Construct a 95% confidence interval of the true proportion of all NSCC students that are registered voters.
# sample data
table(nscc_data$VoterReg)
##
## No Yes
## 9 31
# calculate p_Hat
p_Hat <- 31/40
q_Hat <- 1-p_Hat
SE <- sqrt(p_Hat*q_Hat)/40
# Lower Bound of CI
p_Hat - 1.96*SE
## [1] 0.7545385
# Upper Bound of CI
p_Hat + 1.96*SE
## [1] 0.7954615
The 95% confidence interval for the proportion of NSCC students identifying as voters is between 75.4% and 79.5% ## Question 6 Construct a 95% confidence interval of the average height of all NSCC students.
# Sample data
mn<- mean(nscc_data$Height,na.rm =TRUE)
std <- sd(nscc_data$Height,na.rm =TRUE)
# Find the sample size
table(is.na(nscc_data$Height))
##
## FALSE TRUE
## 39 1
# Find the 95%, critical value for df = 38
t <-abs(qt(p = 0.025 ,df = 38 ))
# margen of error
E = t *(std/sqrt(39))
# Find lower bound interval
mn - E
## [1] 61.08699
# Find upper bound interval
mn + E
## [1] 67.96173
We are 95% confident that the average heigth of all NSCC students is between 61.087 and 67.962 iches. ## Question 7 Starbucks is considering opening a coffee shop on NSCC Danvers campus if they believe that more NSCC students drink coffee than the national proportion. A Gallup poll in 2015 found that 64% of all Americans drink coffee. Conduct a hypothesis test to determine if more NSCC students drink coffee than other Americans.
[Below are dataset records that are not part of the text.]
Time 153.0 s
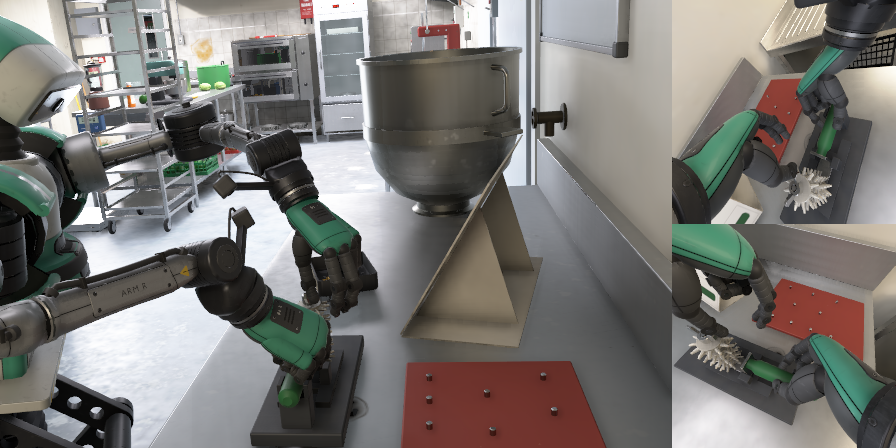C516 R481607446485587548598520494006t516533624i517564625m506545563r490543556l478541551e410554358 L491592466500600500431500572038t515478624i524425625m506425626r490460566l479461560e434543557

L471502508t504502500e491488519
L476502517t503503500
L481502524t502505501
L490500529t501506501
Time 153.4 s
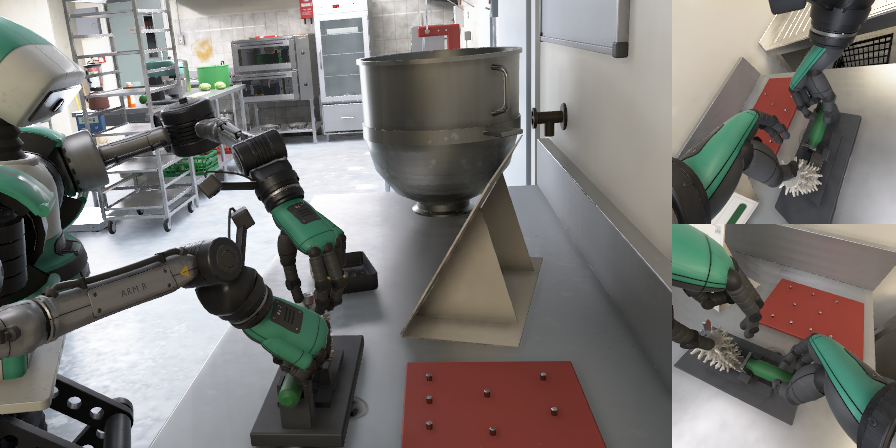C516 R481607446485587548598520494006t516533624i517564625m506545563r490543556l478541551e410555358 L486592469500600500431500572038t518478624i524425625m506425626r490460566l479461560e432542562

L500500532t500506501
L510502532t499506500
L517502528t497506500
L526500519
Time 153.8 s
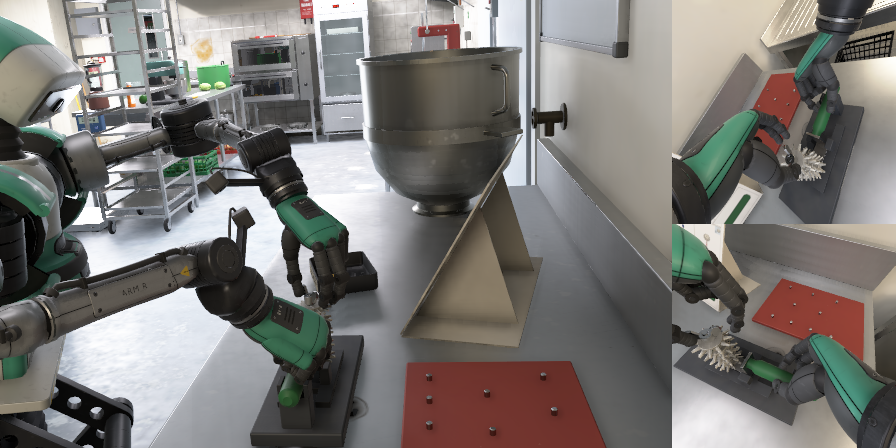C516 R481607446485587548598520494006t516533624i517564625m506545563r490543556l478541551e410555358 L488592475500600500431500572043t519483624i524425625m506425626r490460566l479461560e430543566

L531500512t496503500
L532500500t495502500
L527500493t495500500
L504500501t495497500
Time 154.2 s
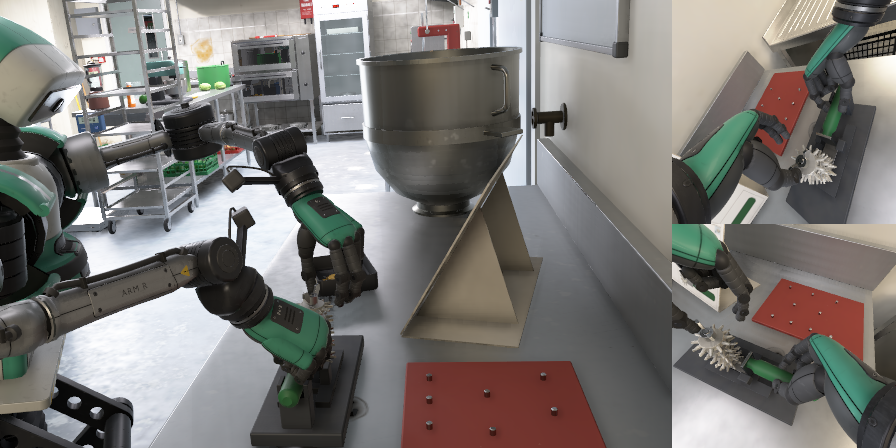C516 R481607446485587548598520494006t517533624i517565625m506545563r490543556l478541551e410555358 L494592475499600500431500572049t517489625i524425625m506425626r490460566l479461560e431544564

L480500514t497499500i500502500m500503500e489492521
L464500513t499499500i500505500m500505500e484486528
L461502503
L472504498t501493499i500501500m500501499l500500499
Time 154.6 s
a.) Write hypotheses and determine tails of the test
\(H_0: p_1 = 0.64\)
\(H_A: p_1 > 0.64\)
b.) Calculate sample statistics
# Find sample proportion of 2015 NSCC students drink coffee.
table(nscc_data$Coffee)
##
## No Yes
## 10 30
# calculate SE
phat <- 30/40
qhat <- 1- phat
se <- sqrt((0.64*.36)/40)
Testst= (0.75-.64)/se
c.) Determine probability of getting sample data by chance and use that to reject Ho or fail to reject Ho
# calculate p-value.
1-pnorm(Testst)
## [1] 0.07361613
The p-value is 0.0736.The p-value is grether than 0.05, we fail to reject the H-0
Conclusion,
Due to this data, we do not have enough evidence to support that the NSCC students drink more coffee than other American students.